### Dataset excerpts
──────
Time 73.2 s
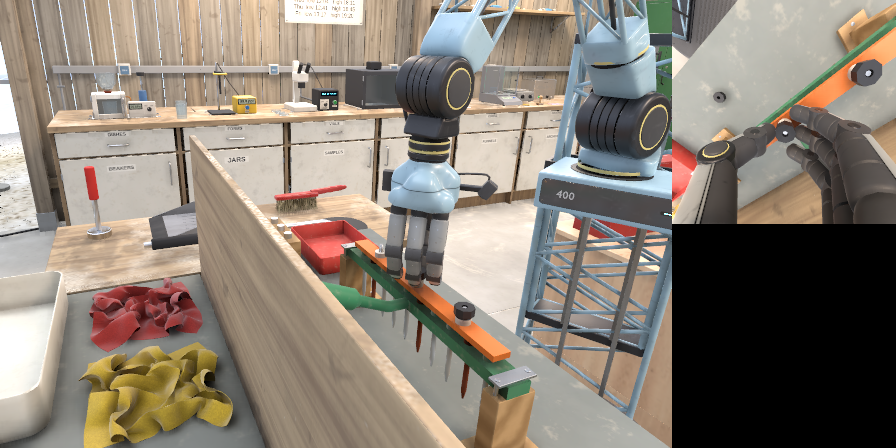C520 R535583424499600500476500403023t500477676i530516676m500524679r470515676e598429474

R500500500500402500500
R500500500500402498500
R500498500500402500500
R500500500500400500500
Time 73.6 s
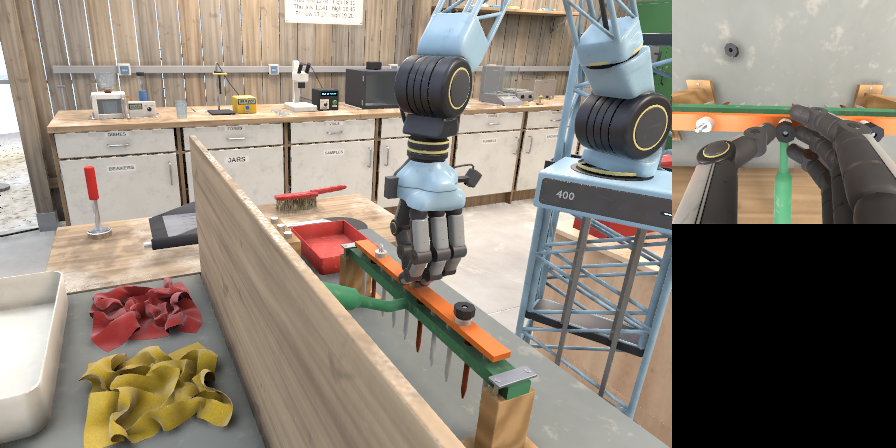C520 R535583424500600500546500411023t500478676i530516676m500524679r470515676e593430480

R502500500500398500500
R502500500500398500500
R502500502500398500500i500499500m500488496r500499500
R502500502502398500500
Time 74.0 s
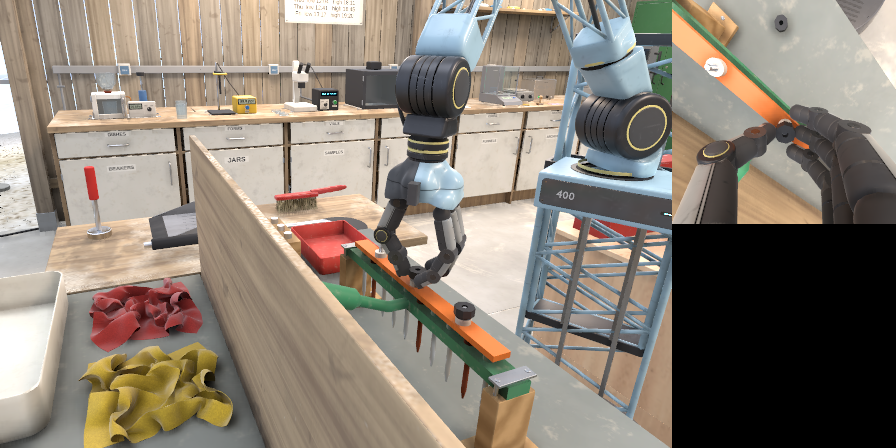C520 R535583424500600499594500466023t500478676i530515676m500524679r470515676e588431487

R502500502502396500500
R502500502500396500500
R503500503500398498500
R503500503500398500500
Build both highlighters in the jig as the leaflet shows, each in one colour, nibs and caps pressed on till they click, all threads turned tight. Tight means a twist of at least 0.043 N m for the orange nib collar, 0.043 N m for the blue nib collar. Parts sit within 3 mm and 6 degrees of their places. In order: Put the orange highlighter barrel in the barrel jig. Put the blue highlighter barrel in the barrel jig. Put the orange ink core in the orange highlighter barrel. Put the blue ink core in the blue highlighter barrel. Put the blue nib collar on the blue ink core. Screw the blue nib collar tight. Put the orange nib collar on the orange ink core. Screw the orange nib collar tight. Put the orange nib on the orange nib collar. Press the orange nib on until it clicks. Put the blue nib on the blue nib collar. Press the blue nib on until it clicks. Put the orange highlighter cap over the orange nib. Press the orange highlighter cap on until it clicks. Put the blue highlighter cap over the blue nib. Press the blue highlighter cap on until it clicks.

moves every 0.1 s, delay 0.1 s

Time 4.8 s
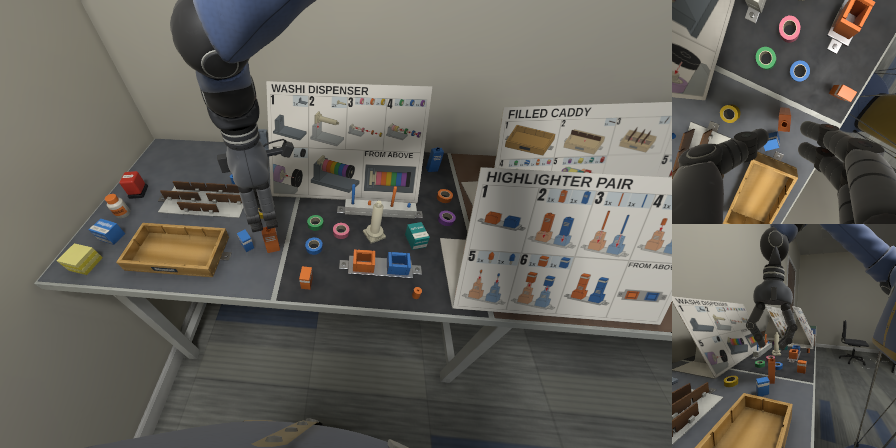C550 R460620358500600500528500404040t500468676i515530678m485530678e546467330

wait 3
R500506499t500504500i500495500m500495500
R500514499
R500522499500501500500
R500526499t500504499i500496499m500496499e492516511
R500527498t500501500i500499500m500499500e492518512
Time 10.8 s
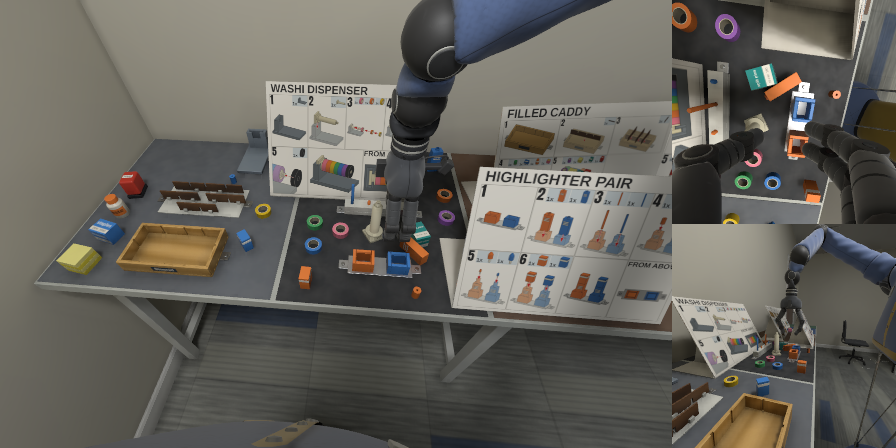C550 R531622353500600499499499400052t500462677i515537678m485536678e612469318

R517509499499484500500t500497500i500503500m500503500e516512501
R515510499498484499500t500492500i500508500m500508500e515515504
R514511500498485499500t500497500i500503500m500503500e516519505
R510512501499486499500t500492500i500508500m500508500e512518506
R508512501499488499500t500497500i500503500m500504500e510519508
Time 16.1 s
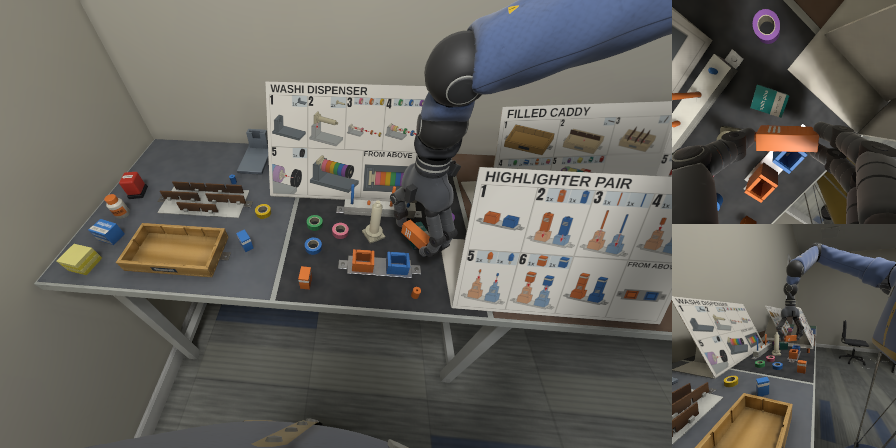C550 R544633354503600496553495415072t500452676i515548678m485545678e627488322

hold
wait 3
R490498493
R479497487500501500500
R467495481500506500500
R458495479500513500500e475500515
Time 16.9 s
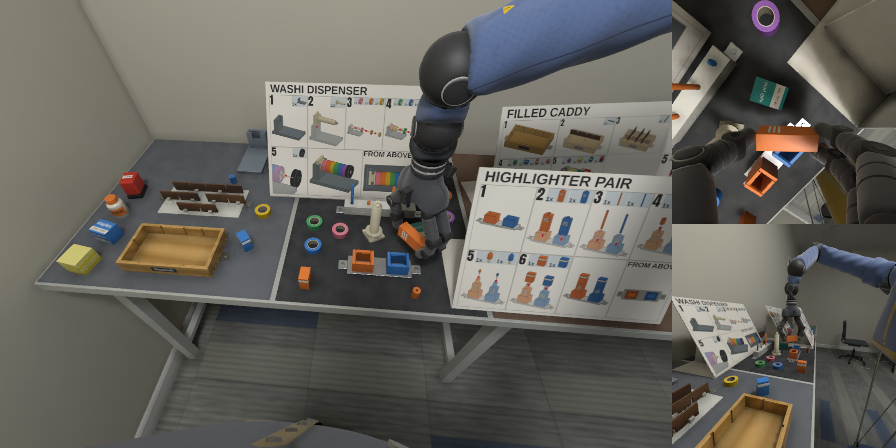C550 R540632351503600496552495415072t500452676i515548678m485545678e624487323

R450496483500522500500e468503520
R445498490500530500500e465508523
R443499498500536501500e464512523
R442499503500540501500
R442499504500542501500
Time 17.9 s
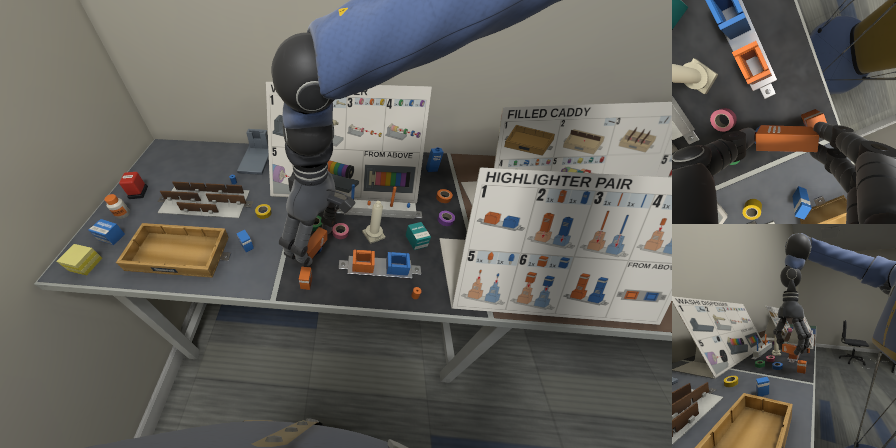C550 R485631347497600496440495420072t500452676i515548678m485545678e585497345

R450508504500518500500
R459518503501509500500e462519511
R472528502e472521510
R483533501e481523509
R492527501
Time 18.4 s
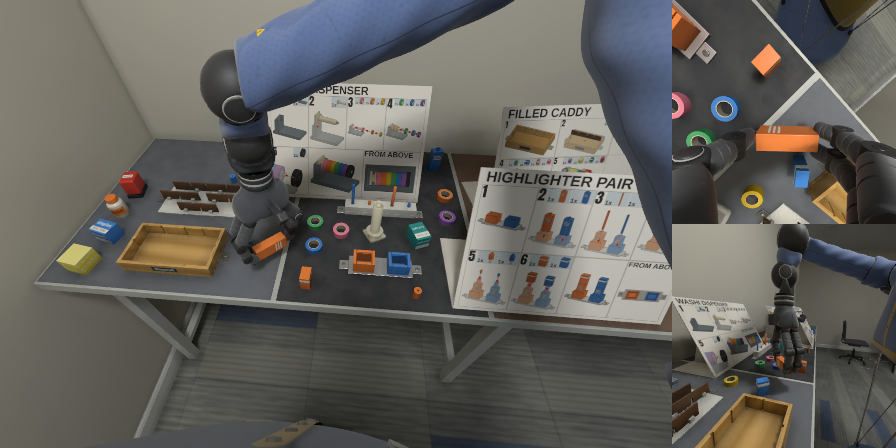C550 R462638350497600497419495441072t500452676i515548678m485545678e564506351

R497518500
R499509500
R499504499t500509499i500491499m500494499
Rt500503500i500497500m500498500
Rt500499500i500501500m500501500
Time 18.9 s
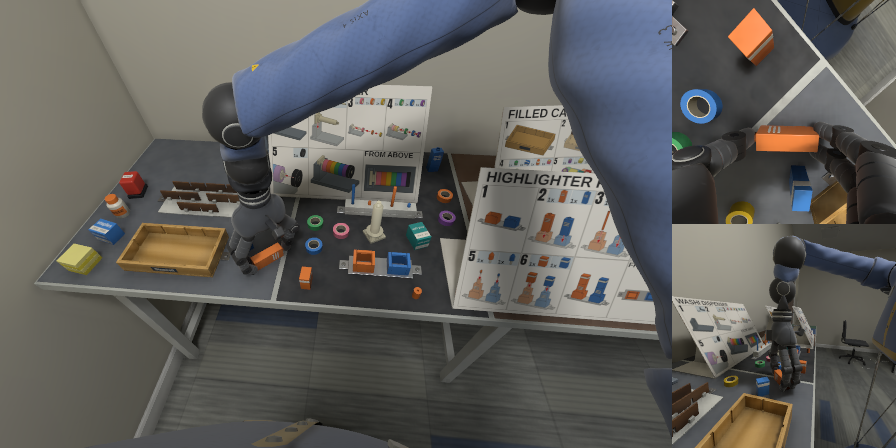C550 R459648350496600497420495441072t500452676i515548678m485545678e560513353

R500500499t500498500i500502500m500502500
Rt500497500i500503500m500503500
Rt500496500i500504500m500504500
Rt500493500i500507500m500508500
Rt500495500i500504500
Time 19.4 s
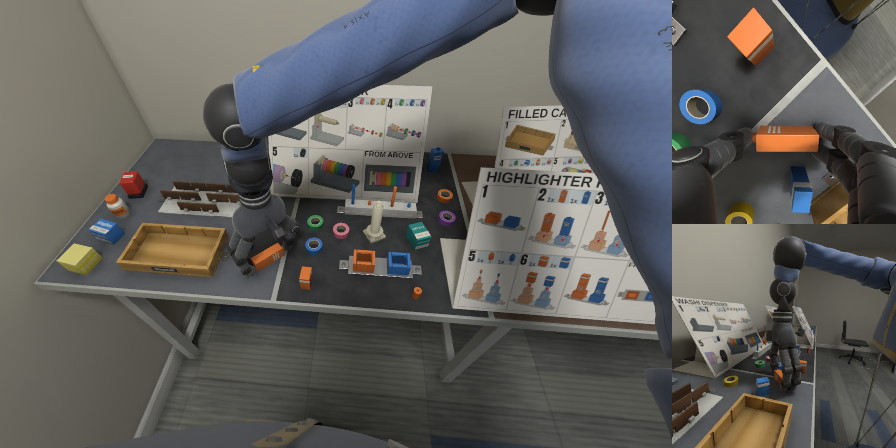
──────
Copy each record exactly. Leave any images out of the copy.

Time 73.2 s
C520 R535583424499600500476500403023t500477676i530516676m500524679r470515676e598429474

R500500500500402500500
R500500500500402498500
R500498500500402500500
R500500500500400500500
Time 73.6 s
C520 R535583424500600500546500411023t500478676i530516676m500524679r470515676e593430480

R502500500500398500500
R502500500500398500500
R502500502500398500500i500499500m500488496r500499500
R502500502502398500500
Time 74.0 s
C520 R535583424500600499594500466023t500478676i530515676m500524679r470515676e588431487

R502500502502396500500
R502500502500396500500
R503500503500398498500
R503500503500398500500
Build both highlighters in the jig as the leaflet shows, each in one colour, nibs and caps pressed on till they click, all threads turned tight. Tight means a twist of at least 0.043 N m for the orange nib collar, 0.043 N m for the blue nib collar. Parts sit within 3 mm and 6 degrees of their places. In order: Put the orange highlighter barrel in the barrel jig. Put the blue highlighter barrel in the barrel jig. Put the orange ink core in the orange highlighter barrel. Put the blue ink core in the blue highlighter barrel. Put the blue nib collar on the blue ink core. Screw the blue nib collar tight. Put the orange nib collar on the orange ink core. Screw the orange nib collar tight. Put the orange nib on the orange nib collar. Press the orange nib on until it clicks. Put the blue nib on the blue nib collar. Press the blue nib on until it clicks. Put the orange highlighter cap over the orange nib. Press the orange highlighter cap on until it clicks. Put the blue highlighter cap over the blue nib. Press the blue highlighter cap on until it clicks.

moves every 0.1 s, delay 0.1 s

Time 4.8 s
C550 R460620358500600500528500404040t500468676i515530678m485530678e546467330

wait 3
R500506499t500504500i500495500m500495500
R500514499
R500522499500501500500
R500526499t500504499i500496499m500496499e492516511
R500527498t500501500i500499500m500499500e492518512
Time 10.8 s
C550 R531622353500600499499499400052t500462677i515537678m485536678e612469318

R517509499499484500500t500497500i500503500m500503500e516512501
R515510499498484499500t500492500i500508500m500508500e515515504
R514511500498485499500t500497500i500503500m500503500e516519505
R510512501499486499500t500492500i500508500m500508500e512518506
R508512501499488499500t500497500i500503500m500504500e510519508
Time 16.1 s
C550 R544633354503600496553495415072t500452676i515548678m485545678e627488322

hold
wait 3
R490498493
R479497487500501500500
R467495481500506500500
R458495479500513500500e475500515
Time 16.9 s
C550 R540632351503600496552495415072t500452676i515548678m485545678e624487323

R450496483500522500500e468503520
R445498490500530500500e465508523
R443499498500536501500e464512523
R442499503500540501500
R442499504500542501500
Time 17.9 s
C550 R485631347497600496440495420072t500452676i515548678m485545678e585497345

R450508504500518500500
R459518503501509500500e462519511
R472528502e472521510
R483533501e481523509
R492527501
Time 18.4 s
C550 R462638350497600497419495441072t500452676i515548678m485545678e564506351

R497518500
R499509500
R499504499t500509499i500491499m500494499
Rt500503500i500497500m500498500
Rt500499500i500501500m500501500
Time 18.9 s
C550 R459648350496600497420495441072t500452676i515548678m485545678e560513353

R500500499t500498500i500502500m500502500
Rt500497500i500503500m500503500
Rt500496500i500504500m500504500
Rt500493500i500507500m500508500
Rt500495500i500504500
Time 19.4 s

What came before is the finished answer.